Oysa Osmanlı’nın yönetim anlayışı, adalet, ekonomi, sanat, eğitim alanlarında yapılan uygulamaları devlet, toplum, hatta bireylere yarar sağlamaktadır. Nitekim başta günümüzün süper gücü ABD olmak üzere birçok ülkenin Osmanlı uygulamalarından yararlandığı bilinmektedir. Sadece ABD mi?.. Tabii ki hayır!.. Japonya, AB devletleri, Arap devletleri… Son yıllarda Osmanlı arşivinde çalışan araştırmacıların bu ülkelerden ağırlıklı olması, bunun en somut göstergesidir.
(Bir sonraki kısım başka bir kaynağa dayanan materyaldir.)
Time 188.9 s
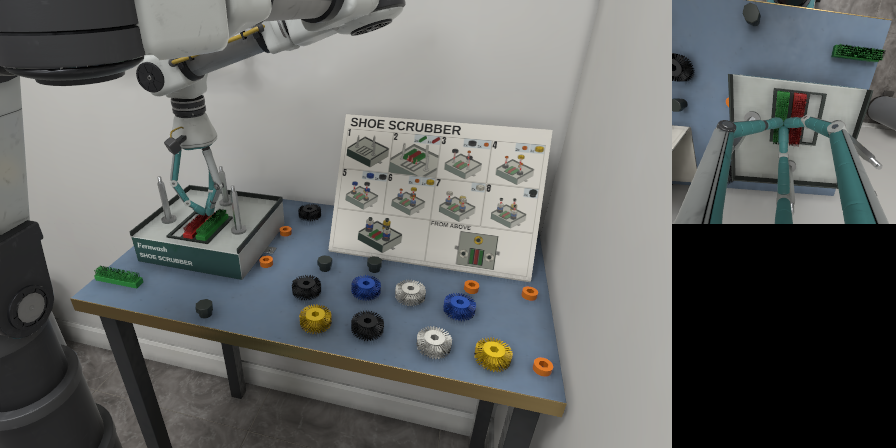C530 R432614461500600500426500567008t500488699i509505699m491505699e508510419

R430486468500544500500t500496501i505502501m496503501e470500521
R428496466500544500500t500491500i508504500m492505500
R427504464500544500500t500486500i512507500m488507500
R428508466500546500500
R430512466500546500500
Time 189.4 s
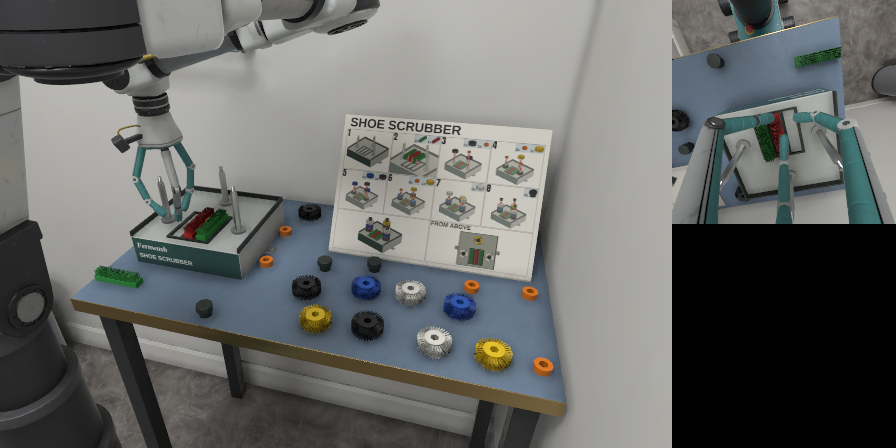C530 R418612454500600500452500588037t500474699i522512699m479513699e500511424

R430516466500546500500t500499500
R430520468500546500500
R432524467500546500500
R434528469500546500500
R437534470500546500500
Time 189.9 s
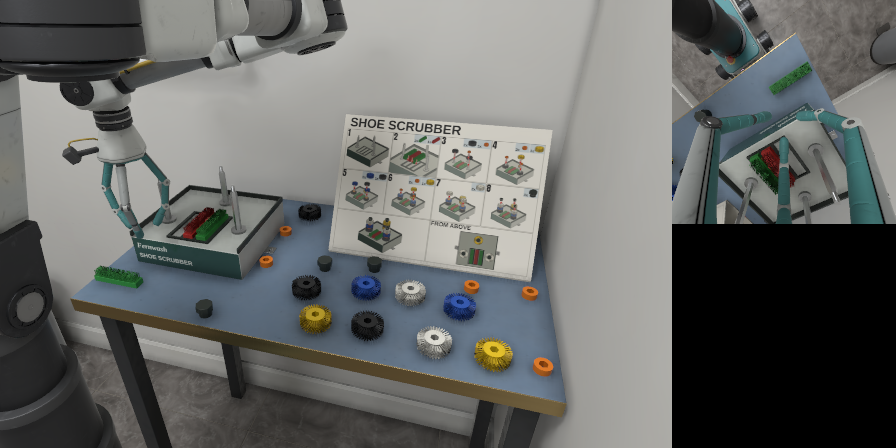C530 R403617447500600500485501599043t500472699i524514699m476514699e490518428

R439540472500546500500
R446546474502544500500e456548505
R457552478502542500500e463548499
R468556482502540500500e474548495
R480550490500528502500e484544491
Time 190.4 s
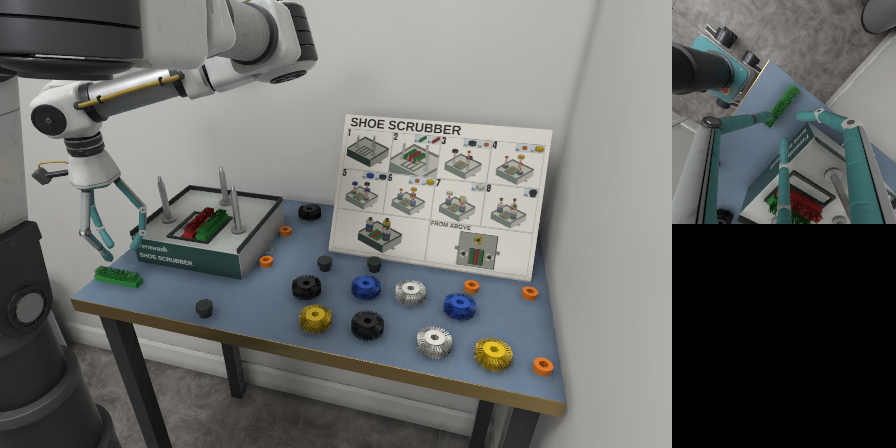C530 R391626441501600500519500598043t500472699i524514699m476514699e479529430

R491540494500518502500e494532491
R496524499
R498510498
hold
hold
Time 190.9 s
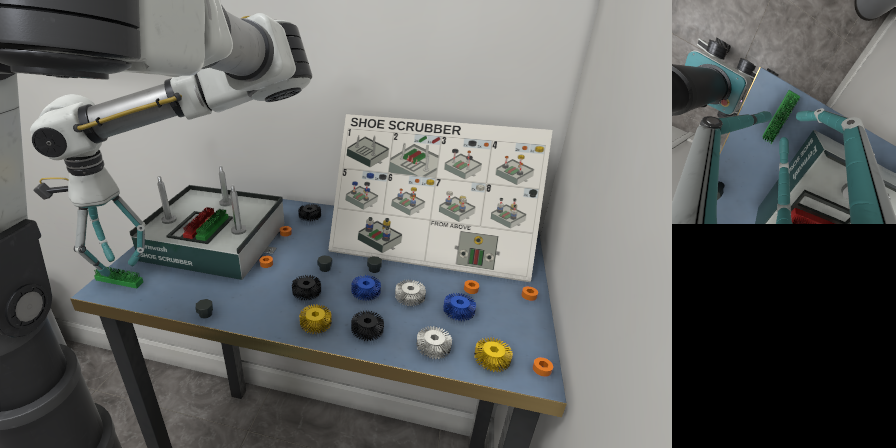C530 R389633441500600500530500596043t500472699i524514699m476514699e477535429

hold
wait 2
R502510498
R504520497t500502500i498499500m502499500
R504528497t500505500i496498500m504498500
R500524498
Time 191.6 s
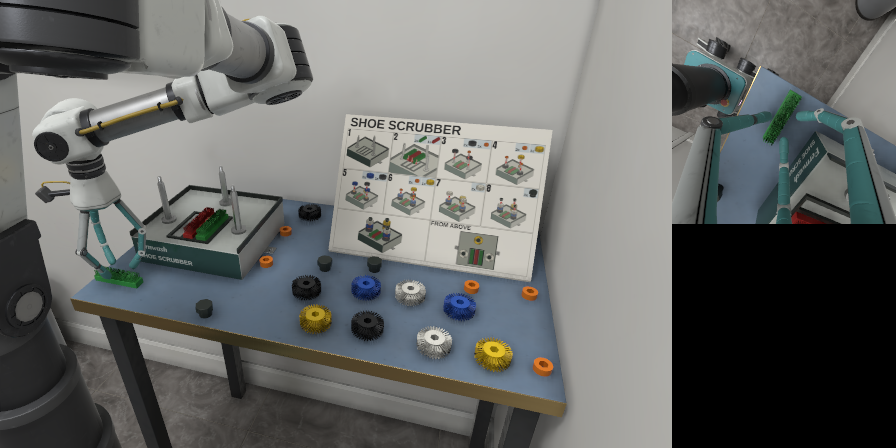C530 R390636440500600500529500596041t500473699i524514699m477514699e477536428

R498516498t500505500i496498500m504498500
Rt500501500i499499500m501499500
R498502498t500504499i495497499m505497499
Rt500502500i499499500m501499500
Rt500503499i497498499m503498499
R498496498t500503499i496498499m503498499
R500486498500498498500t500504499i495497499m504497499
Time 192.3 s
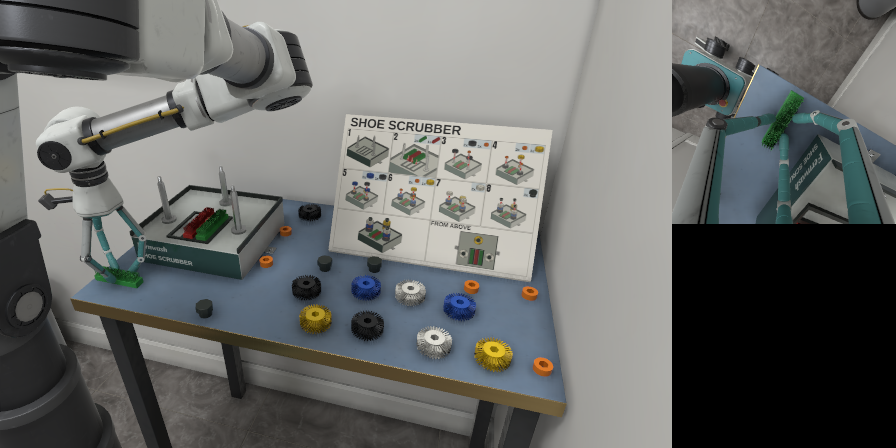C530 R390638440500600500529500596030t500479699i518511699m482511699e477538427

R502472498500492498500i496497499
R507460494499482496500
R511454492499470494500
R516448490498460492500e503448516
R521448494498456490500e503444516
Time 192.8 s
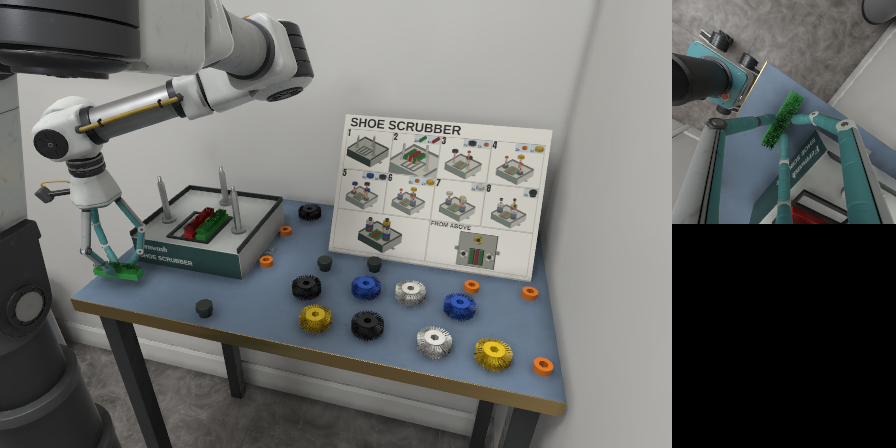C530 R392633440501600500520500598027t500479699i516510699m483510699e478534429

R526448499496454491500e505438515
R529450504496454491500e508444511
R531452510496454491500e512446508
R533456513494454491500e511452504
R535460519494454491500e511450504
Osmanlı’yı Cihan Devleti Yapan 150 Sır kitabında, ‘keşfi devam eden bir kıta’ olan Osmanlı kültür ve medeniyetinin idari, toplumsal, ekonomik, eğitim, kültür ve sanat müesseseleri konu edilmektedir.
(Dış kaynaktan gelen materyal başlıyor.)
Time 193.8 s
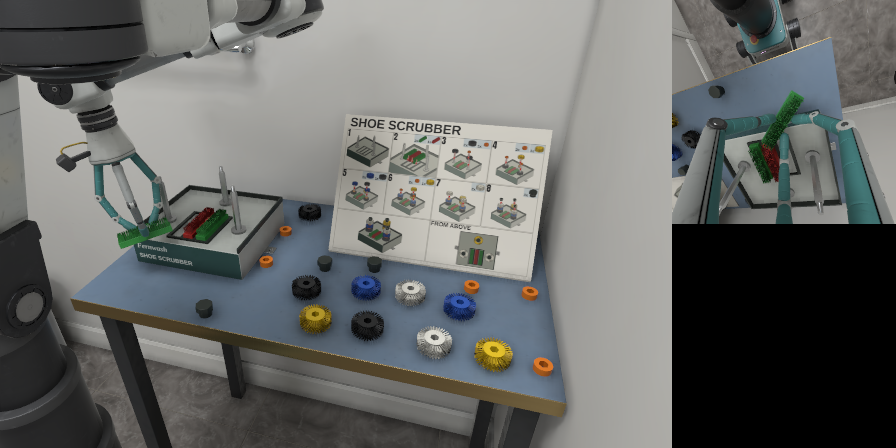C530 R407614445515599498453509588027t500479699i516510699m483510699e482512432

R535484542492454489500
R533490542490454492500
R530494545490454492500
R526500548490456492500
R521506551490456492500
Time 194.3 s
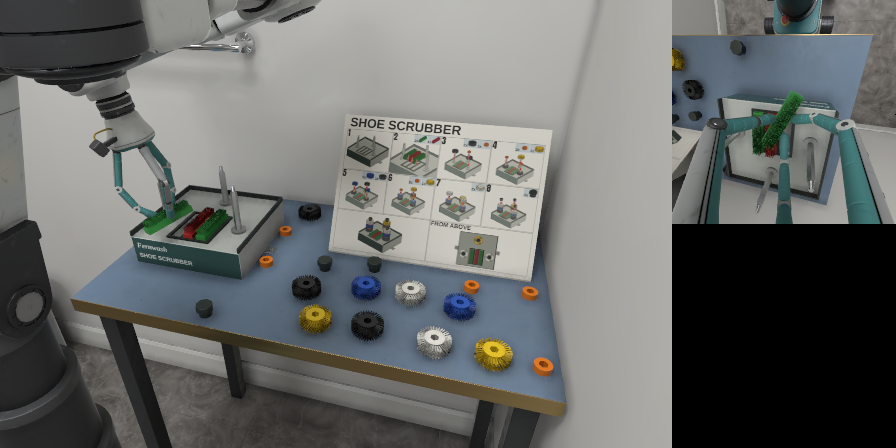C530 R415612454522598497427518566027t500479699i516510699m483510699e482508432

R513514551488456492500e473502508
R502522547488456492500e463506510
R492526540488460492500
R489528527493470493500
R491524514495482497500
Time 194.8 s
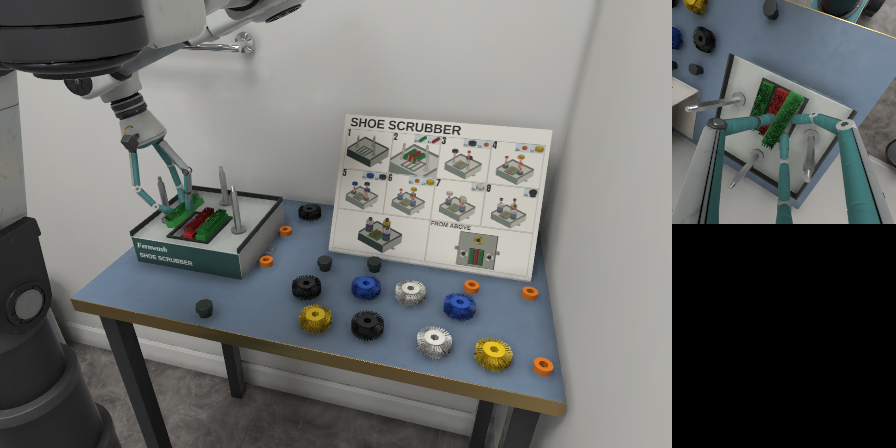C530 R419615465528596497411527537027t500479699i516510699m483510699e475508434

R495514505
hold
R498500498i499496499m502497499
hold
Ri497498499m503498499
Sadece tarihe ilgi duyanların değil, ‘başarıyı yakalamak isteyen herkesin okuyacağı bir kitap.’
Yalancı şahitliğin cezası ağırdı
Yalancı şahitliği belirlenen şahıs, Kadı’nın emriyle muhzırlar (adlî polis) tarafından uyuz bir eşeğe bindirilmekte, suçunu bağıran bir tellálın eşliğinde, bulunduğu şehrin caddelerinde dolaştırılıp teşhir edildikten sonra serbest bırakılmaktaydı. Böyle bir şahıs, hayatının sonuna kadar şahitlik etmek hakkını kaybetmekteydi. Yalancı şahitliği devlet güvenliğini sıkıntıya sokacaksa hapis, padişahın şahsına zarar verecekse idam edilmekteydi.
Kitaptan bazı ilginç başlıklar
Çeyiz olarak kitap verilirdi Emeklilikte de hizmete devam edilirdi Esirler maaşlı devlet görevlisi olabilirdi Devlet askerini boş bırakmazdı Sorunlu aileler pozitif düşüncelere yönlendirilirdi Dilini düzeltmeyenlere itibar gösterilmezdi Köleleri devlet evlendirirdi Osmanlı’da işsizlik sigortası vardı Gayr-i müslimler bedelli askerlik yaparlardı Çarşılar dua ile açılırdı Osmanlı’da aylık maaş yoktu Köylülerin bankası vardı Binalarda alttan ısıtma sistemi vardı
Padişah ‘İstediğimi yaparım’ diyemezdi
Vatandaş padişahın yersiz bulduğu iradesine de karşı çıkabilirdi. Büyük makam sahibi olanların yanında küçük makam sahibi olanlar da karşı çıkabilirlerdi. Mesela 1812 yılında II. Mahmut, bir Ramazan gecesi sesini çok beğendiği bir imamın Beylerbeyi Camii’nde teravih namazı kıldırmasını ister. Bu durum silahtar ağa tarafından caminin imamına iletilir. Söz konusu caminin imamı, ‘Ben buranın imamlığı görevinde bulunduğum sürece benden başka kimse namaz kıldıramaz.’ diyerek padişahın isteğini reddeder. Zaten maaşını da cami vakfı karşıladığından, işveren-işçi ilişkisi de yoktur imamın padişahla. Dolayısıyla bu durum, padişahın isteğini reddetmesini kolaylaştırmaktadır.
Çiçeklerin rengi değişik anlamlara gelirdi
Osmanlı bir evin camının önüne konmuş bir saksıda sarı çiçek bulunuyorsa, ‘Ey yoldan geçen, bu evde hasta var. Yüksek sesle konuşup onu rahatsız etmeyiniz’; camın önündeki saksıda kırmızı bir çiçek bulunması ‘Ey yoldan geçen, bu evde gelinlik kızımız var. Kullandığın kelimelere dikkat et, ağzından argo bir kelime çıkmasın’ anlamına gelirdi.